Market Sentiment and Key Drivers
The recent run of volatility has been fuelled by concerns that the artificial intelligence boom, which has underpinned a global rally, may have run out of steam. Analysts warn that valuations have become stretched, and there are doubts about the returns on huge investments in the tech sector. Additionally, fears of rising borrowing costs have added to the market's unease.
Retail investors were also hit by margin calls on borrowed cash, exacerbating the sell-off. News that Apple was in talks to buy chips from two Chinese firms further pressured chipmakers. Stephen Innes at SPI Asset Management noted, 'Korea is now the sharper version of the broader AI unwind. The issue is that a great earnings story can still become a terrible trading vehicle when leverage, momentum and crowded positioning all decide to leave through the same exit.'
Federal Reserve's Influence and Market Reactions
Federal Reserve boss Kevin Warsh provided some support to the markets by stating that price pressures had 'come down' in recent weeks, soothing fears of an imminent interest rate hike. His comments at the European Central Bank's annual Forum on Central Banking in Sintra, Portugal, emphasized the need to get prices under control but added that pressures were easing.

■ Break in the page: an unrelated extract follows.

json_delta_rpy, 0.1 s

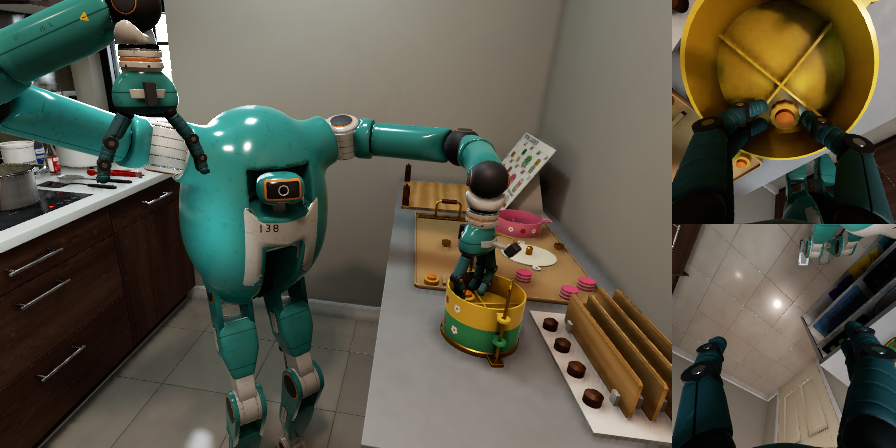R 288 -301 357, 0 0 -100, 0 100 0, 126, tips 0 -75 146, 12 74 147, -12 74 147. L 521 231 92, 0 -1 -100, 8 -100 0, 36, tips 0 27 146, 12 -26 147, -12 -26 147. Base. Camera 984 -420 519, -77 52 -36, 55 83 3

Warsh's remarks come ahead of the release of US jobs data, which could play a significant role in the bank's rate decision-making. Data from payroll firm ADP showed the private sector added 98,000 jobs last month, less than the expected 120,000. This data, combined with Warsh's comments, provided a mixed signal to investors.
Broader Market Impact and Future Outlook
While most Asian markets experienced declines, Hong Kong, Singapore, Manila, and Jakarta saw gains. Oil prices also fell more than one percent as the United States and Iran began talks to end their conflict and keep the Strait of Hormuz open permanently. However, Charu Chanana at Saxo Markets warned that lower oil prices should not be confused with the end of the inflation problem, as other factors like wage growth and supply-chain shifts could keep inflation elevated.
The recent market movements highlight the fragile state of investor confidence in the tech sector and the broader economy. As markets continue to react to economic data and geopolitical developments, the coming weeks will be crucial in determining the next steps for both investors and central banks.